A denúncia inicial mostra que dirigentes do Porto de Santos, o maior complexo portuário da América Latina, utilizaram a estrutura da companhia para colaborar com o aparelho de repressão durante a ditadura militar.
Os diretores do complexo permitiram a prisão de funcionários dentro do próprio porto, perseguiram trabalhadores com atuação política e sindical, além de facilitarem a tortura de servidores, produzindo informações e relatórios sobre os trabalhadores, depois encaminhadas aos órgãos militares.
“Eles sabiam quem eram os trabalhadores comprometidos com a democracia. Para criar um clima de terror dentro da companhia, prendiam a pessoa, torturavam ela. Criou-se constrangimento entre todos e tudo, a partir de ação violenta da polícia portuária”, explica Neto.
O recibo do Ipês, nº 4966, no valor de três milhões de cruzeiros, referente a contribuição para o primeiro semestre de 1965, comprova o engajamento da Companhia Docas no financiamento do aparelho de repressão, destaca o ex-dirigente sindical portuário.
O documento passará agora por análise e autenticação por historiadores.
O valor “doado” ao Instituto era equivalente, por exemplo a 50% do valor de um apartamento com um dormitório, sala, living, cozinha, hall de entrada, banheiro e área de serviço na praia de Embaré, em Santos, na avenida de frente para o mar.
De acordo com imobiliárias dessa região, um imóvel deste tipo, já mobiliado, custava 6 milhões de cruzeiros em janeiro de 1965.
Também equivale a valor menor que o preço de um outro apartamento com living-dormitório, cozinha, banheiro, área de serviço e garagem, também de frente ao mar, na Praia Grande, que era vendido por 2,5 milhões à época.
Embora fundado em 1961, o Instituto de Pesquisas e Estudos Sociais (Ipês) desempenhou cruzada para atuar em ampla variedade de ações para penetrar em todas as classes sociais nesse período.
Na ditadura, o Ipês criava publicações, agia como lobby no Congresso Nacional, desenvolvia cursos, com a criação da Universidade do Trabalho, por exemplo, além de incentivar cursos de alfabetização de adultos, preparação de trabalhadores em sindicatos. Tinha até programas em rádios e televisão.

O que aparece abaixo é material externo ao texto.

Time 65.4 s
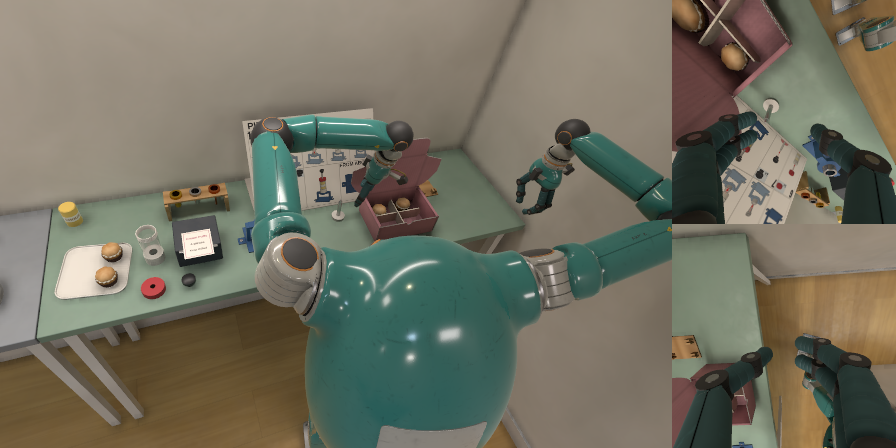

O Ipês foi criado para funcionar como uma agência de inteligência, tendo como ponto de partida a Guerra Cultural e Psicológica de acordo com os princípios do combate ao totalitarismo.Não era propriamente uma agência anticomunista, aliás, como grande parte da literatura historiográfica brasileira tenta argumentar: era muito mais do que isto. Possuía no totalitarismo um conceito de mobilização e se organizava para uma batalha ideológica, cultural e psicológica, explica Elizabeth Cancelli, no livro “O Brasil na guerra fria cultural – o pós-guerra em releitura”, de 2017.

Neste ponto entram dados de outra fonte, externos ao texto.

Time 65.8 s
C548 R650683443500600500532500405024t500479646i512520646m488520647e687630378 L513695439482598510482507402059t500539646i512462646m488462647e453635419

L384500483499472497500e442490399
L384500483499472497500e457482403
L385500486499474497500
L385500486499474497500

O inquérito que voltou a tramitar no MPF santista tem prazo final para conclusão em 28 de julho deste ano.
No ano passado, ação semelhante em São Paulo envolvendo a Volkswagen foi concluída e definiu acordo milionário de reparação aos trabalhadores pela empresa ter colaborado com a ditadura.
A montadora de automóveis reconheceu cumplicidade com os órgãos de repressão brasileira.

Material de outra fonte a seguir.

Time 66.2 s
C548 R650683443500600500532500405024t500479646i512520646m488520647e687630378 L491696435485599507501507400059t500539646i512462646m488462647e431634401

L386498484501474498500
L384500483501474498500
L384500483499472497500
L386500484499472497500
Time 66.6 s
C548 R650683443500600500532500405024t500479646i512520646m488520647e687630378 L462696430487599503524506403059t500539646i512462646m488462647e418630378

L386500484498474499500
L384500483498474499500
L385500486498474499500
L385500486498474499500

Entre as diversas ações de repressão e perseguição desempenhadas pela CDS está a prisão de trabalhadores.As forças militares utilizaram um navio, chamado Raul Soares, atracado no porto santista entre abril e outubro de 1964.
À época, o coronel Erasmo Dias havia declarado que a finalidade da prisão embarcada era “prender e humilhar” os empregados da companhia.
Documento encontrado no Arquivo Nacional em Brasília também comprova que a comissão de oficiais da Marinha de Guerra, encarregada do “IPM (Inquérito Policial Militar) da Orla do Cais”, realizou seus trabalhos dentro de salas da Divisão de Pessoal da Companhia Docas de Santos na década de 1960.
O trabalho consistia em listar os servidores portuários que, no entender dos órgãos de repressão, estavam atrelados a partidos de esquerda.
A CDS também fornecia veículos da empresa para realização de detenções de servidores e ex-funcionários.
A repressão e monitoramento realizados pela CDS possibilitou prisões em massa de funcionários.Pelo menos 250 pessoas passaram por prisão, tortura e constrangimento, relata a representação base da abertura do inquérito civil pelo Ministério Público Federal de Santos.
A Codesp, hoje denominada Autoridade Portuária – Santos Port Authority (SPA), empresa pública fundada em 1980, tem informado por meio de nota que “desconhece informações a respeito de eventuais atos de repressão que teriam sido praticados pela Companhia Docas de Santos (CDS), empresa privada que administrou o Porto de Santos, em regime de concessão, até o ano de 1980”.